How Do Busy Leaders Find Time for Social Media?

On Wednesday, I made a presentation at Catalyst West on the subject of “Platform: What It Is, Why You Need It, and How to Build It.” When I finished, I opened my presentation for Q&A. Finally, after about 20 minutes of lively discussion, I indicated that we had time for one more question. Someone asked, “How does a busy CEO—someone like you—find time for social media?”

A Very Busy Man Attempting to Multi-Task To Get It All Done - Photo courtesy of ©iStockphoto.com/tzara, Image #250015

Photo courtesy of ©iStockphoto.com/tzara

Great question. Frankly, I get this a lot.

On Tuesday, I spoke to a group of CEOs at the Christian Leadership Alliance on “Social Media and Your Ministry.” Different audience, similar presentation. However, because it was an audience of CEOs, the question about finding time was the first question out of the gate.

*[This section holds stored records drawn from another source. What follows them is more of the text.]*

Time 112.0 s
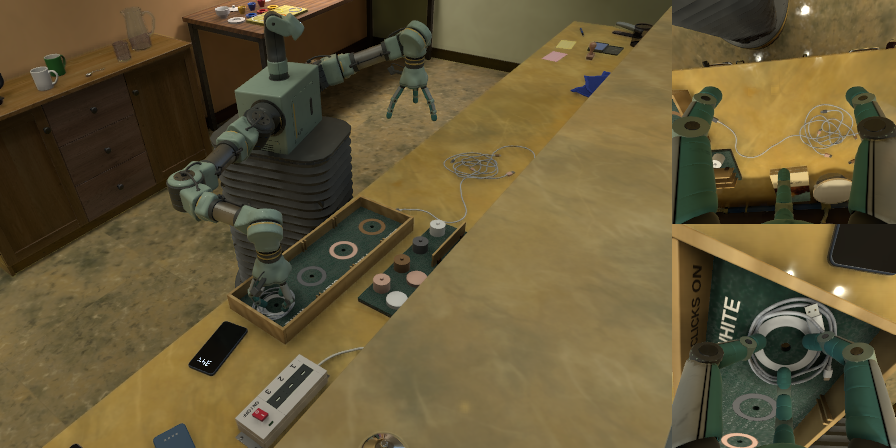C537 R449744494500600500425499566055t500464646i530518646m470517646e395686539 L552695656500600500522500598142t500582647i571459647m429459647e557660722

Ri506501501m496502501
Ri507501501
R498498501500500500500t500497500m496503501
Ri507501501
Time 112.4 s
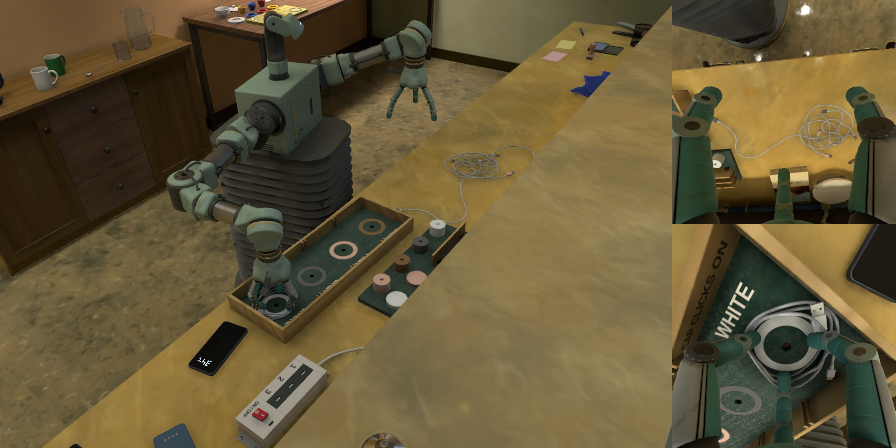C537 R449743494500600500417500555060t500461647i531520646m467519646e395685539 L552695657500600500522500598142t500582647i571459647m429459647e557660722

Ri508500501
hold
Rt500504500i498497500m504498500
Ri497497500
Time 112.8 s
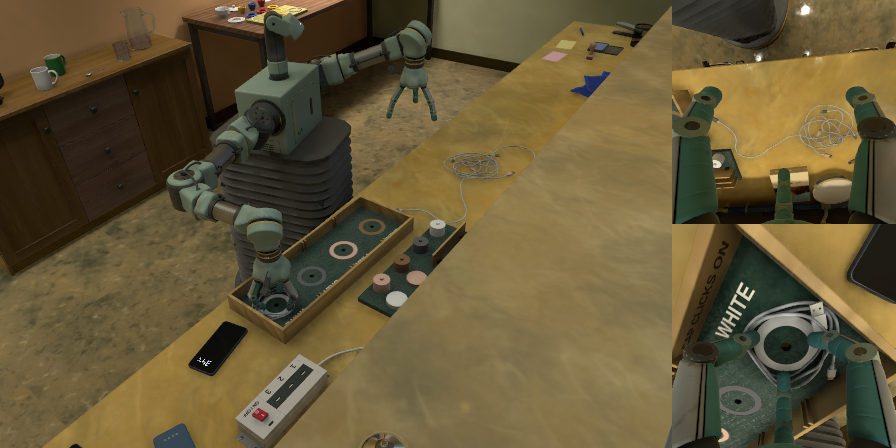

It is an important question. Why? Because increasingly CEOs, pastors, and other leaders are being asked by their staff, constituents, and even boards about their “social media involvement.” Most leaders I have spoken with, still don’t see the value or, if they do, know how to work it into their workflow. They already feel overwhelmed with their current responsibilities; they aren’t looking for one more thing to do.

Here’s how I answered the question on both days.

First of all, if you see engaging in social media as simply one more thing you must add to an already overwhelming list of responsibilities, it won’t happen. Blogging, Twitter, or Facebook, can’t simply be another add-on activity. You and I both know that you don’t have time for one more thing. (In fact, if you are honest, you are struggling to keep up with what you have on your plate now.)

Instead, you have to see the use of social media as an integral part of your job. It has to be a tool that enables you to accomplish your work—your real work—more effectively and more efficiently. But what is your real work as a leader?

It probably includes a dozen things. It will be a little different for everyone. But here are five that probably should be on every leader’s list:

  1. Raise your organization’s visibility. You can do this the expensive way by employing traditional, interruption-based marketing. Unfortunately, fewer and fewer people are paying attention. They are very selective about who they give permission to speak into their lives. This is why the use of social media is so effective. The only people listening are people who choose to follow you and become part of your tribe.
  2. Articulate your organization’s vision. As a leader, you can’t do this too much. Vision is to your organization what blood is to your body: it gives it life. The problem is that it is difficult to be constantly articulating the vision to everyone. Besides, it’s not just your own people that need to know it. Your constituents need to understand it as well. Social media, particularly blogging, provides a perfect delivery vehicle for this.
  3. Network with people who can help you. One of reasons you are probably in your position is that over the years you have acquired a network of invaluable contacts. This is one of the secrets of your success—you’ve been able to tap into this network when you need to accomplish more than you could do on your own. Social media take this to next level. I have dozens and dozens of people that I now know, work with, and count on that I first met via social media. My network is larger and richer than ever.
  4. Be alert to what your constituents are saying. Again, you can do this the expensive way by employing traditional market research. I still think there is a place for that. But there is nothing like understanding first-hand what your customers and constituents are saying. HootSuite, Google Alerts, and other tools give you that opportunity for free—in real-time. Like it or not, there is a conversation happening right now about you, your brand, and our company online. Social media provide an opportunity for you to participate in that conversation, learn from it, and even influence it.
  5. Mentor the next generation of leaders. This is why I originally started blogging. I found that I kept dispensing the same stories and advice over and over again. Blogging gives me the opportunity to curate my best ideas, archive them, and share them with those I am charged with leading. Twitter is similar. I use it to direct my followers to links and other resources I believe they will find helpful. Best of all, these tools have extended my leadership and my circle of influence.

So, how do you find time for social media in your already busy life? By beginning to see them as tools that help you achieve your objectives as a leader. If you grasp the potential and connect it with your vision, making time for social media will be much easier.

Question: How do you find time for social media? What does your typical social media day look like?